You might also look at the links in the "Similar Threads" section below the main thread here to see if anything relevant pops up.

I know the automated scheduler has full admin rights

Well... maybe not. Although there IS a "RunAs" option with the Windows automated task scheduler, if you don't use the RunAs option then tasks run as SYSTEM - which, it should be noted, is NOT the same as Administrator. IF the app has an explicit login dialog OR if it attempts to use the user's login name or domain name for validation, that won't happen correctly for the automated run.

The SYSTEM username is always a local-only account (like GUEST, NETWORK SERVICE, and LOCAL SERVICE). It gets more complex, since SYSTEM is treated specially. You can't see SYSTEM in User Manager so cannot reset its password (which it would never use anyway given they way the account IS used.) SYSTEM exists and can be a participant in file certain specific system permissions but you can't work with it like you could with other "normal" accounts. That is why it is hidden - and not intended to be used like a normal user account.

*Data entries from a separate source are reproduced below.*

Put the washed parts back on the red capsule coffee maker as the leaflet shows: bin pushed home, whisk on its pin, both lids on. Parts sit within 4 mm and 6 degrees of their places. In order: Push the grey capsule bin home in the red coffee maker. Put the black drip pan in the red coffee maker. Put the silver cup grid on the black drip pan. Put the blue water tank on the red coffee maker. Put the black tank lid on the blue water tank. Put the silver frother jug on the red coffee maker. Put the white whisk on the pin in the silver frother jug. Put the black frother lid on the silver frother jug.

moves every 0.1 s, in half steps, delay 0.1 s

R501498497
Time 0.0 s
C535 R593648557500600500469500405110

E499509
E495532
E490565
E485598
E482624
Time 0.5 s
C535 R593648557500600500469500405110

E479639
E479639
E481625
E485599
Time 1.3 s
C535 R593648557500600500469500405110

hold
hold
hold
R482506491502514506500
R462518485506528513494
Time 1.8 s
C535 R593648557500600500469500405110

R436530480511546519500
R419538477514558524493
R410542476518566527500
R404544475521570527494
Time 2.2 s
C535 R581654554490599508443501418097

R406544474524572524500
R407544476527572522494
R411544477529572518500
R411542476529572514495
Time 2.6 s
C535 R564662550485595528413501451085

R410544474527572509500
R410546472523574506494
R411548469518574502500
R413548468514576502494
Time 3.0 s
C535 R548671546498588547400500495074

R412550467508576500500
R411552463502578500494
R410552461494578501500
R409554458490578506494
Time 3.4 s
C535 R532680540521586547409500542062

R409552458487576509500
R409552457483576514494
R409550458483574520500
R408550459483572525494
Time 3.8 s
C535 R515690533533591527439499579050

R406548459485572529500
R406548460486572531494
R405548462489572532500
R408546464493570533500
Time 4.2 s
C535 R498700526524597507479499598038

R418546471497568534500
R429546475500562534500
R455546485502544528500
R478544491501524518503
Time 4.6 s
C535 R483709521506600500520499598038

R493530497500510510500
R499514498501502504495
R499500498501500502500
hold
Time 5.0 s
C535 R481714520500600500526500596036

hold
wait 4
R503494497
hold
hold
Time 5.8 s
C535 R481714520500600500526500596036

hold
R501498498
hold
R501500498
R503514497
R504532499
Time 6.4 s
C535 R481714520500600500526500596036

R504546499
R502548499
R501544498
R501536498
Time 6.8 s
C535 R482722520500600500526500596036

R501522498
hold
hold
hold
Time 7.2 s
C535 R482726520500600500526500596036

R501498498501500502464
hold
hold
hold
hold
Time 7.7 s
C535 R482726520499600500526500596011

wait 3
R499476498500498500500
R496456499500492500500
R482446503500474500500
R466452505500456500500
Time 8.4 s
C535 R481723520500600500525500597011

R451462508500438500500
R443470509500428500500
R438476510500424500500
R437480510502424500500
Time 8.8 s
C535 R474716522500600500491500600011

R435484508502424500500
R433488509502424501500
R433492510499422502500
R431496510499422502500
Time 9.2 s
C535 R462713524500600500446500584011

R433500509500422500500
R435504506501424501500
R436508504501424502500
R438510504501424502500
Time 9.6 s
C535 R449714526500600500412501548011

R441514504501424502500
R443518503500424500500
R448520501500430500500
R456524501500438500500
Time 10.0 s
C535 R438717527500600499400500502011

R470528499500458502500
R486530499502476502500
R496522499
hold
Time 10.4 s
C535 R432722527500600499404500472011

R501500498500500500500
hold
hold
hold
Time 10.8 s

The general rule of thumb is that, if you HAPPEN to run across some usage of account SYSTEM, do NOT - under ANY circumstances - try to alter what system can do in that situation. Don't muck with permissions, privileges, quotas, etc. belonging to SYSTEM. It is the way it is for a reason. And that reason means don't trust it to run YOUR app correctly via a Windows scheduler. SYSTEM is not a normal user.